Correlating the learned code embeddings blocks them into coherent lineages with no labels supplied, epithelium, stroma, endothelium, and the immune compartment separate on their own. Each code carries a stable expression signature you can read, name, and compare across tissues.

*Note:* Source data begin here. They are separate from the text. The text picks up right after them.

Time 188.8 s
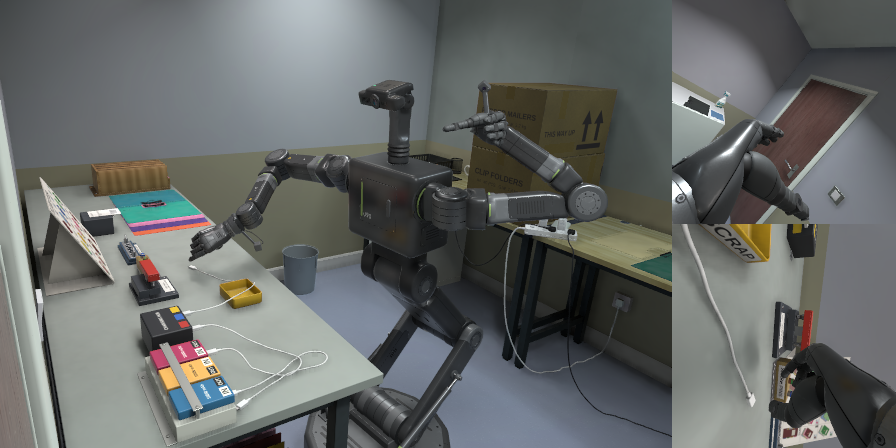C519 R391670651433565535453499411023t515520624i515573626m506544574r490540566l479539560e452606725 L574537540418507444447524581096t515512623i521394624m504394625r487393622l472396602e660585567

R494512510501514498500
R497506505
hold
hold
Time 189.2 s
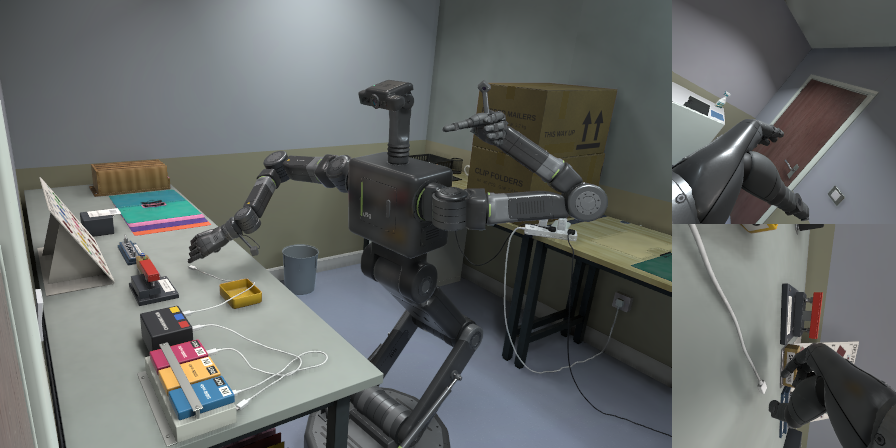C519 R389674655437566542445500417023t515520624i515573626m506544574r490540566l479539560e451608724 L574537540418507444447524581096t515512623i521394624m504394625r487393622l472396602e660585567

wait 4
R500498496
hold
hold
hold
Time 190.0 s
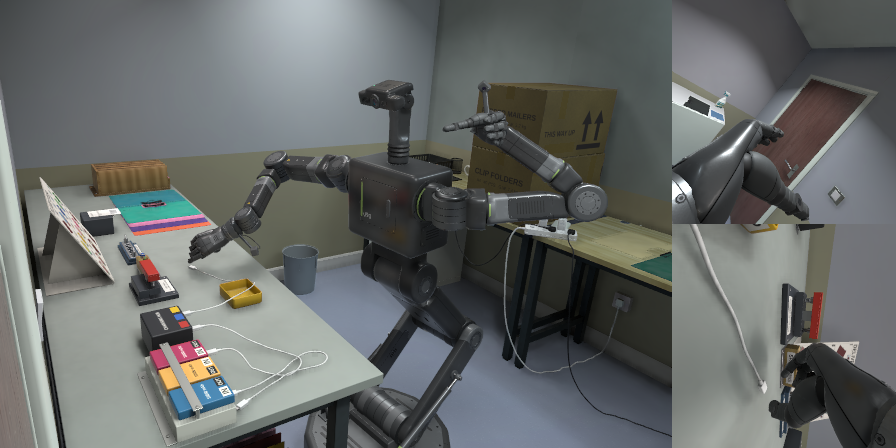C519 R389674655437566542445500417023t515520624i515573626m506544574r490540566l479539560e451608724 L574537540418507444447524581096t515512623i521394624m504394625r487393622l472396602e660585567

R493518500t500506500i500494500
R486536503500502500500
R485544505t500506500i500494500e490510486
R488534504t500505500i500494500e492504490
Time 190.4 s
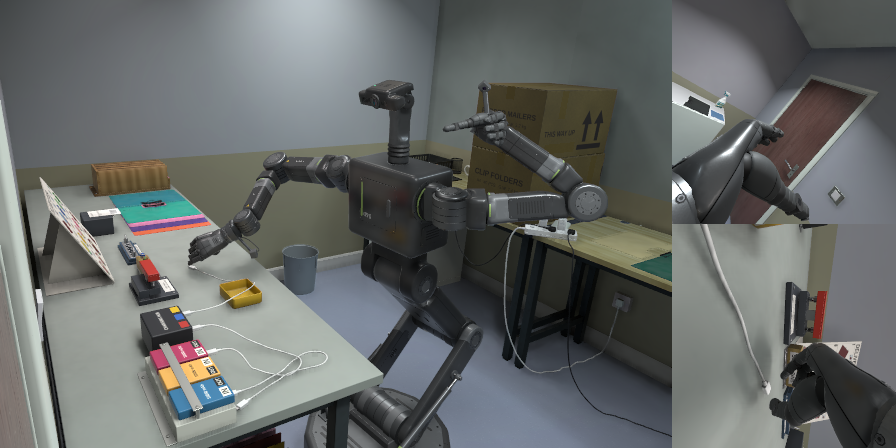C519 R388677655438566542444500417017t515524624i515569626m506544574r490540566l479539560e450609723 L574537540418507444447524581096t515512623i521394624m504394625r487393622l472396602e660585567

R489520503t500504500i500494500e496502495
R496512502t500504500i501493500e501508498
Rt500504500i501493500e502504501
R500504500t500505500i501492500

Hierarchically clustered correlation of the 256 cell-state codes, colored by dominant cell type

Explore the atlases mapped in the nicheverse

Read across 381 independent samples from 102 datasets and every accessible platform, Xenium, CosMx, MERFISH, seqFISH, RIBOmap, EEL-FISH. Every cell is painted by the lineage of the cell-state code the model assigns it.

Browse all samples

NICHEVERSE

Neighborhood-Inferred Cell type HiErarchical annotation + VEctor-quantized Representations of Spatial Ecotypes

The released NICHEVERSE checkpoint, frozen and never retrained, learns paired discrete codebooks of recurrent cell states and multicellular spatial niches from imaging-based spatial transcriptomics, and reads any cohort reproducibly.

Hierarchical codebooks

Paired cell-state and spatial-niche codebooks coupled by cross-attention, so cell identity is read in tissue context.

Swappable components

Encoder registry: mlp_deep (default), mlp, mlp_plr, residual_mlp, transformer, cnn, fast_cnn, deep_cnn, gnn, diffusion, dit, set_transformer, perceiver_io, soft_moe, ft_transformer. Quantizer registry: vq (default), rvq, grvq, pq, qinco, rot, soft, bsq, lfq, fsq, residual_fsq.

Spatial-aware

Per-sample graphs (knn, knn_radius, radius, delaunay, alpha_complex, gabriel, rng), inverse-distance aggregation, and opt-in spatial-coherence losses.

Reproducible

Byte-exact reproduction of the published renal cell carcinoma and brain-metastasis model, guarded by a regression test.

PyTorch-native

A Trainer, checkpoints, mixed precision, warmup-cosine scheduling, and MAE pretraining.

Install

pip install nicheverse       # or: conda install -c conda-forge nicheverse

Quickstart

import nicheverse as nv

adata = nv.read_xenium_cohort(["./run_A", "./run_B"])
mc = nv.ModelConfig(input_dim=adata.n_vars, gene_names=tuple(adata.var_names))
model, adata = nv.Trainer(nv.TrainConfig(num_epochs=300)).fit(adata, "./ckpt", model_config=mc)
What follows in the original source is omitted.